One common reason shippers pay higher-than-necessary hard shipping rates is that they work with too few carriers or because they work with the wrong carriers.

Because they haven’t developed relationships with more carriers, these shippers often miss opportunities to identify the optimal carrier partners for their customer base — based on the location of the DC's, shipping cost, time-in-transit options, and any additional services (such as white-glove delivery or installation and haul-away) that may factor into the carrier selection decision.

In fact, when a shipper works with the wrong carriers, they could be missing opportunities to improve their service and reduce their hard costs on every shipment they pay for.

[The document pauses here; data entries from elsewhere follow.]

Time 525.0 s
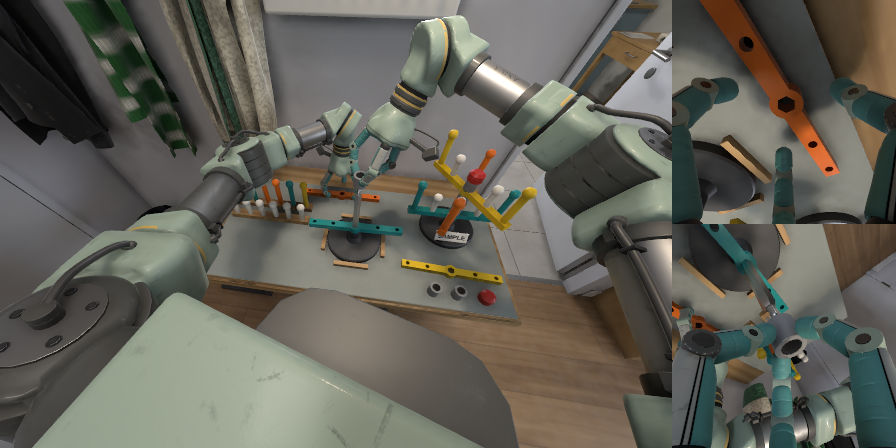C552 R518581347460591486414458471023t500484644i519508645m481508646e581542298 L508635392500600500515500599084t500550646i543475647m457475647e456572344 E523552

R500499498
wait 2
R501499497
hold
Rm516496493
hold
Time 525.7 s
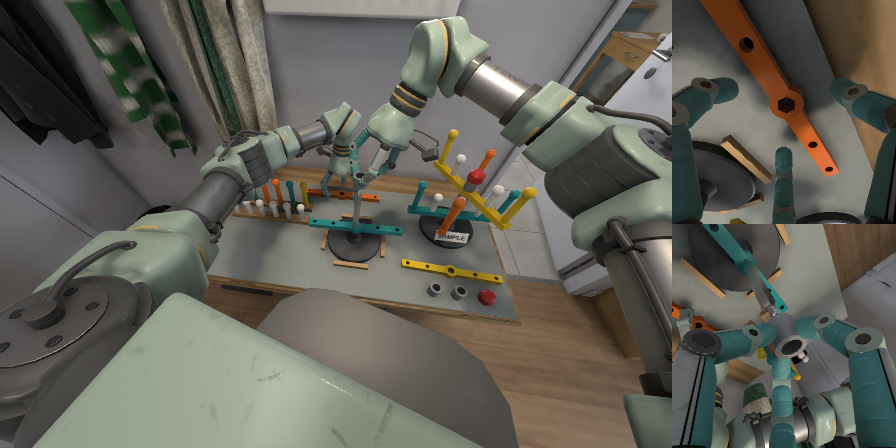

This is why it's one of the best — and easiest — ways for a business to lower its hard shipping costs. There are literally thousands of parcel, freight and white glove carriers in operation, ready to compete to earn a new shipper’s business. The key is in learning how to leverage their various strengths and weaknesses. 

Bonus tip: Optimizing soft shipping costs lowers hard shipping costs

As we detail in our article on reducing soft shipping costs, the way a business handles many of a shipment’s soft costs — packaging the order, printing pick slips and shipping labels, calculating (or estimating) its dimensional weight, staging the package for carrier pickup — can actually affect the hard costs as well.

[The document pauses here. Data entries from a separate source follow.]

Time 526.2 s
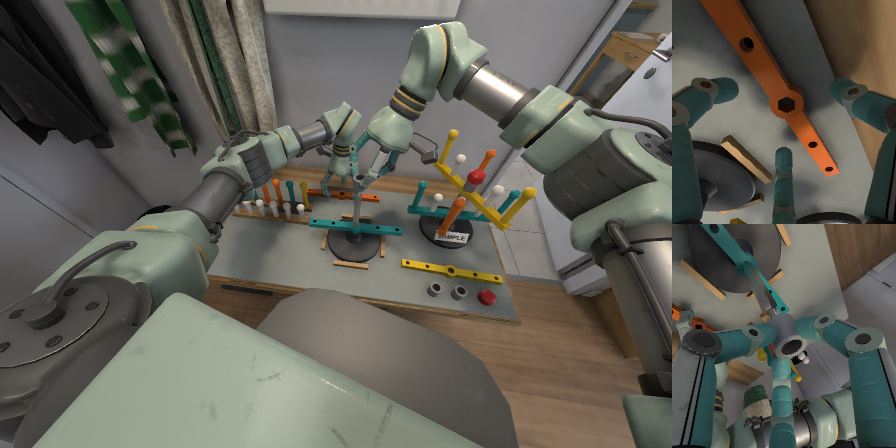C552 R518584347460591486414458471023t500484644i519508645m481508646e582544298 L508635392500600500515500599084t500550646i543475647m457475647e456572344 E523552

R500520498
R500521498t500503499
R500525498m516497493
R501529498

When a shipper is slow to process shipments, relies on manual fulfillment practices, incorrectly estimates an item’s dimensional weight, or selects a box that’s larger or heavier than necessary for the order’s contents, or fails to adhere to the carrier’s pickup rules — all of these can result in a higher final shipping charge from the carrier.

In other words, yet another way a business can lower its hard shipping costs is by optimizing its soft shipping costs — developing processes and systems to make the many steps in the shipping process go as smoothly and as predictably as possible for both the shipper and its carriers.